Reply to post: What neural networks think ...

Silly Google's Photos app labelled black people as gorillas

John H Woods Silver badge

What neural networks think ...

Check out this Google Research Blog where they get some insight into what ANNs (artificial neural networks or "AI") have actually learned by feeding them random noise or images of clouds and (simplifying here) "asking them" to identify buildings or animals.

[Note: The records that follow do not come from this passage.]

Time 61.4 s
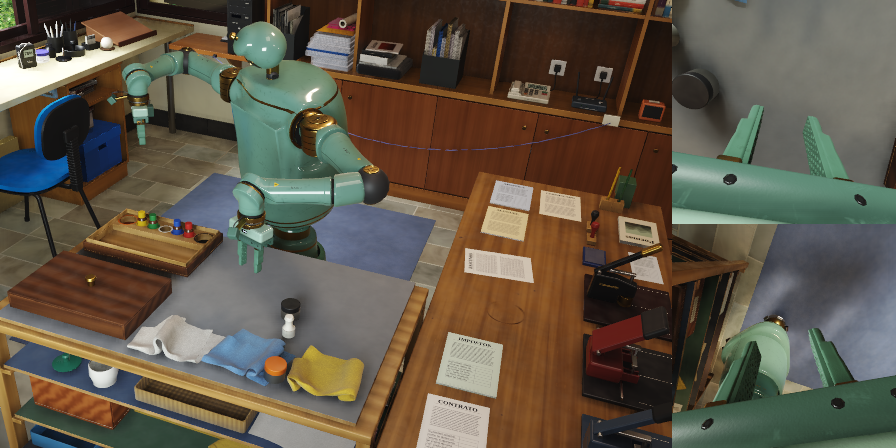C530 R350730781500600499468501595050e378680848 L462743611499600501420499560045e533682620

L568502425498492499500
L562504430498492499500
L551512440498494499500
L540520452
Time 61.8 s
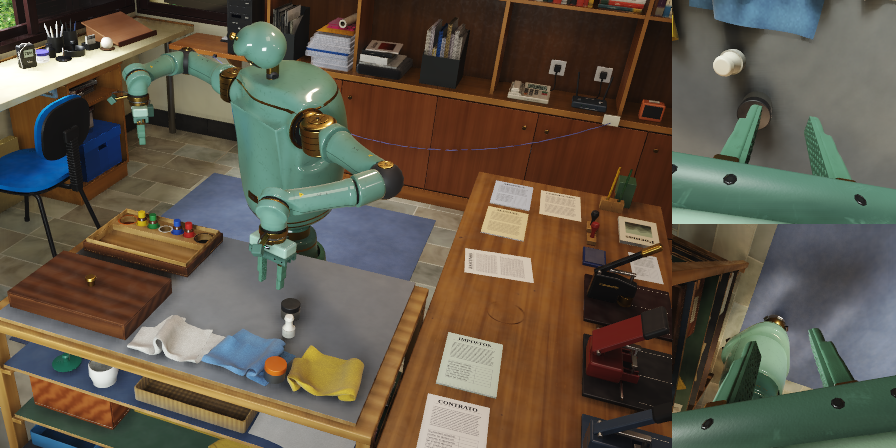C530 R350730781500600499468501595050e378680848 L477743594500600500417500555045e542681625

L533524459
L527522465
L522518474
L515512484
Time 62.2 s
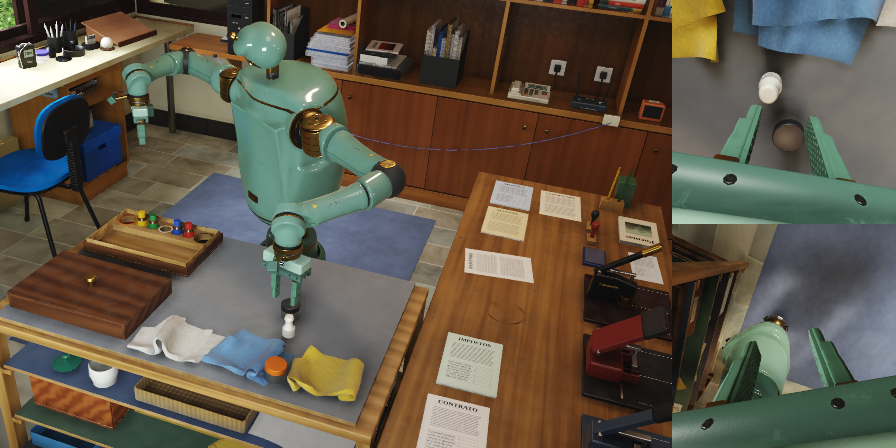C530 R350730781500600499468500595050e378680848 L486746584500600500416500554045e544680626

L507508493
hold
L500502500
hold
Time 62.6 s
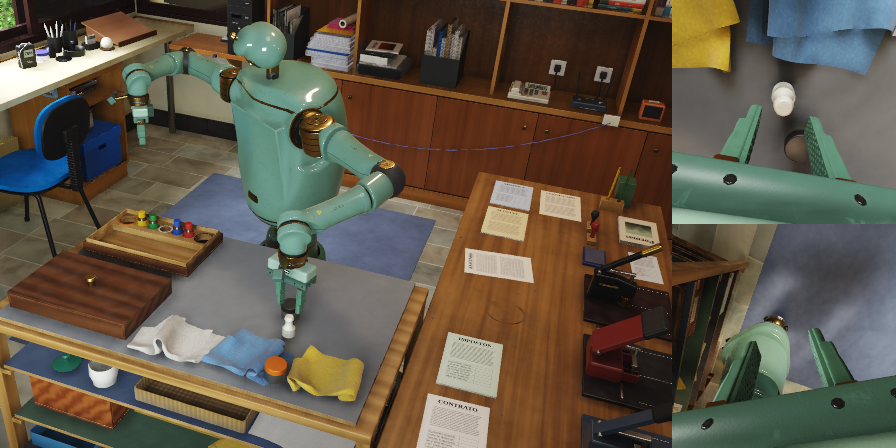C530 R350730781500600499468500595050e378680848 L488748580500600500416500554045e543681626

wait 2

The identification is, without the G-word, one of dark skinned higher apes and, on a naive level, this is not really a failure: the gorillas, the chimpanzees and the bonobos are our closest living relatives. And by close, I mean really close, on a deep genetic level. The connotations of the word are terrible, but that is because of centuries of human racism, not because ANNs (or Google) are "racist". The reason white people aren't identified as such is because we are the mutants who lost our ability to produce large amounts of melanin, resulting in a very obvious visual difference: one which, to ANNs, can appear much more significant than it really is. In fact, it just means we can tolerate cooler climes somewhat better and intense sunlight a hell of a lot worse. They'll have pulled the ANN now, but I'll bet that a 'negative' of a group of white people would also have produced the same result.

Where other visual indicators are more significant, the ANN picks that. Note that, despite the subject not being white, the last picture in the tweet is correctly identified as being one of a graduation.